In praise of multiple options for circumvention

by phobos | February 17, 2009

I was asked the other day why we don't advocate for just Tor as the one tool to rule them all. My glib answer is "of course we do, however the larger the toolbox, the better off the world."

Expanding on that notion, the various anonymity, privacy, and circumvention tools target different people and use cases. Tor advocates for Anonymity first, circumvention second. It would be very naive of us to think that we can solve all use cases. In fact, it would be silly of us to try to dictate the needs of any user. The larger the ecosystem of privacy and anonymity tools, the more options for users, and the better off we are as a whole.

At the core, Tor is a protocol and a set of specifications. Others can take our documentation and build upon it for their own tool. The EU PRIME project did this and created a fully Java implementation of Tor with a GUI. The result was called OnionCoffee. It's woefully out of date now, but the proof of concept stands; it can be done. The purpose of specifying a protocol is to leave interpretation and implementation as open as possible. Imagine if the creators of the Internet Protocol restricted implementations to exactly as they had envisioned 40-something years ago. As for Tor, there is much more protocol work to be done, research completed, and our reference implementation polished before we can consider online anonymity solved, or even close to solved.

We are often asked, "I use tool X, what do you think about it? Should I switch to Tor?"
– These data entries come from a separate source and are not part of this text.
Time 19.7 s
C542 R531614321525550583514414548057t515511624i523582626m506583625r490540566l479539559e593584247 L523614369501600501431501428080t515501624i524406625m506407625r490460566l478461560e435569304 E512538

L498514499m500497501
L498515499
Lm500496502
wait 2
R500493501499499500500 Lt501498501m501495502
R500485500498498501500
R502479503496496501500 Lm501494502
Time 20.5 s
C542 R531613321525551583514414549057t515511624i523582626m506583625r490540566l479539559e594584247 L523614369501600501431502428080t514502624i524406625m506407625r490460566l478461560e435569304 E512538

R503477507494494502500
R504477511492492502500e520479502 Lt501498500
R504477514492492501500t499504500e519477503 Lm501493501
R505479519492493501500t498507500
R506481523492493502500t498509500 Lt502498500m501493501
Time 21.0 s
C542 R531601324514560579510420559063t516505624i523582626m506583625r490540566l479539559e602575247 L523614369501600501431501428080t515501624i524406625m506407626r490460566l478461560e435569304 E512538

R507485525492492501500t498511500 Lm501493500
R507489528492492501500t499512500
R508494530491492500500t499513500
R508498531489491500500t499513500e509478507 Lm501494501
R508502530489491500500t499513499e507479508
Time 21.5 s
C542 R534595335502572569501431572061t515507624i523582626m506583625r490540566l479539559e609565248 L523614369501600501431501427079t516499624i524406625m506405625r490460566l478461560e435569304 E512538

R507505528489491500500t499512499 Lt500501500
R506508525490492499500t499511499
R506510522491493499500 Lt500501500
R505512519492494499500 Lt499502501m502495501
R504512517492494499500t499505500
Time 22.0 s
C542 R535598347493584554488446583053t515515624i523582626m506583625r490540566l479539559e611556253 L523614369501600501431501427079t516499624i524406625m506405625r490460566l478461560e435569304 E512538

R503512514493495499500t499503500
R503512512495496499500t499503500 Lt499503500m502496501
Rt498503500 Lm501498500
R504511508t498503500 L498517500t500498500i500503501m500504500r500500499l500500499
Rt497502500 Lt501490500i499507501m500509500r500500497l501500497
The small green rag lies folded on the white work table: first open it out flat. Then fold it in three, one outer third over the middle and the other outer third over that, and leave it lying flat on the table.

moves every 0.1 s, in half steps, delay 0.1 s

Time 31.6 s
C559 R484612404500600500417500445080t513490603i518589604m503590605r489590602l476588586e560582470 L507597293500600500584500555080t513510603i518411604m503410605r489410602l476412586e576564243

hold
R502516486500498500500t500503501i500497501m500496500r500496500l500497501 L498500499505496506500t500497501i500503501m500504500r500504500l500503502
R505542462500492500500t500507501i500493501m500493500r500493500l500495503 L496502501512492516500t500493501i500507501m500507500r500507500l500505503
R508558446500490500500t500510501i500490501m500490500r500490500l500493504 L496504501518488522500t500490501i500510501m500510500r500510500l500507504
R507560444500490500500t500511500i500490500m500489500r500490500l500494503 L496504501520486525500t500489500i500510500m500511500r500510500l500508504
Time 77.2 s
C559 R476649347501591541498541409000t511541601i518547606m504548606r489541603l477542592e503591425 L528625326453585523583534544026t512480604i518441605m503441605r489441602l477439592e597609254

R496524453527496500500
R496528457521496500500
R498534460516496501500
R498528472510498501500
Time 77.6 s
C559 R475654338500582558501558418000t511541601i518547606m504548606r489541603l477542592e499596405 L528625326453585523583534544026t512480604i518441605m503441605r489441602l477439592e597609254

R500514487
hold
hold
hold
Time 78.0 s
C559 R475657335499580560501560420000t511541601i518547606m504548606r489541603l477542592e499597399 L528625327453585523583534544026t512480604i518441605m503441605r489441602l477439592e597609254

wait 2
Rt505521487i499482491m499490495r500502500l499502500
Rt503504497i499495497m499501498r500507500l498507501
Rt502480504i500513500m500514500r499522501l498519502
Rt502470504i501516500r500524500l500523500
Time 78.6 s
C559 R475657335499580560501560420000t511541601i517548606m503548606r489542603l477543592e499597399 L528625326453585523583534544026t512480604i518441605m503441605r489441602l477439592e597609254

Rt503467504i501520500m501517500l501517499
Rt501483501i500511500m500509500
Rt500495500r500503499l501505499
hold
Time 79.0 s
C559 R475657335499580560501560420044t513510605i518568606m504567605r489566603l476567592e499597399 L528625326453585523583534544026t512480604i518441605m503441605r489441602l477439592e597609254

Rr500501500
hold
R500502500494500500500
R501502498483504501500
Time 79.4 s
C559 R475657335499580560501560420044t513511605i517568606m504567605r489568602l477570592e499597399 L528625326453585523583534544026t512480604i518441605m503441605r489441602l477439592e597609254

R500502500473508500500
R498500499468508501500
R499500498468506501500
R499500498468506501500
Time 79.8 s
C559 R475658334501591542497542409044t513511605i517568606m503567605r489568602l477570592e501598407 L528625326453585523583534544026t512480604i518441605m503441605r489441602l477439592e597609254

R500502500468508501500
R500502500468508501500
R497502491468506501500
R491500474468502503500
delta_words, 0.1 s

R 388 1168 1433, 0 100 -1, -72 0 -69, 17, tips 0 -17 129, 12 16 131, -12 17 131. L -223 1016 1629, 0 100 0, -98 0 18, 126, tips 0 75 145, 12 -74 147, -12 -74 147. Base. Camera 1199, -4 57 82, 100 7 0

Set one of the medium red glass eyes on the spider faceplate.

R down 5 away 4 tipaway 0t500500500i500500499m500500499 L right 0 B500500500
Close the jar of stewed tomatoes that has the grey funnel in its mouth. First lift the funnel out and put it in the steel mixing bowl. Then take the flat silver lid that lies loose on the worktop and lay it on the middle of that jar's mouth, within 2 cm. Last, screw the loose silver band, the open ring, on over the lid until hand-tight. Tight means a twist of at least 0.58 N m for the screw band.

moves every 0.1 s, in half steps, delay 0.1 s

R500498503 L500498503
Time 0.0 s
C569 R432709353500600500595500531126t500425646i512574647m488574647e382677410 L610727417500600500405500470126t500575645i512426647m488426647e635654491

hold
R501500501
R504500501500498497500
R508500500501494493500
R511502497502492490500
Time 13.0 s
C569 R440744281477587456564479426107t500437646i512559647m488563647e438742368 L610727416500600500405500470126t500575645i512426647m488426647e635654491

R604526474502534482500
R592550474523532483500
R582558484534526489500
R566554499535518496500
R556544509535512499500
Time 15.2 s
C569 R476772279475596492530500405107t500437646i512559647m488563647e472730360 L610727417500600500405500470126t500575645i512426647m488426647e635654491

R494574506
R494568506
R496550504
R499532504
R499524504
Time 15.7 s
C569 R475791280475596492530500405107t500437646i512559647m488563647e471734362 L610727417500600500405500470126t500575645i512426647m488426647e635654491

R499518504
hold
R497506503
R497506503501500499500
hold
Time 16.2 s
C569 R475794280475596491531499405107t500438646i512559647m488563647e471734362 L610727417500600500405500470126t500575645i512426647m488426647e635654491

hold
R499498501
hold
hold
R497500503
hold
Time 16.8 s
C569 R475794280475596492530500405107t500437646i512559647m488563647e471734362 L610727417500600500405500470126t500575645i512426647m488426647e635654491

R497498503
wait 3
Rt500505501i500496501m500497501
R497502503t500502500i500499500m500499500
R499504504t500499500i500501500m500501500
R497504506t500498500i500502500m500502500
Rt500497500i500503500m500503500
Instead of an answer, we ask a series of questions to find out why they use X; for the reasons of learning more about X, why people choose X, and what Tor may lack. It turns out, they use X because their friends use X, and they know the strengths and weaknesses of the software well. It may not be perfect, but they know what the software can and cannot do. They know if a tool is compromised, or access to the service is shut off, they can switch to another. If there was only one tool, once it is blocked or disappears, the users are screwed. Isn't it great to have options?

Obviously, we state that Tor is a fine solution, and perhaps they should add the concept of anonymity and our software to their list of options. Our goal is educating users to help themselves and others. Anyone who suggests otherwise is trying to sell you something.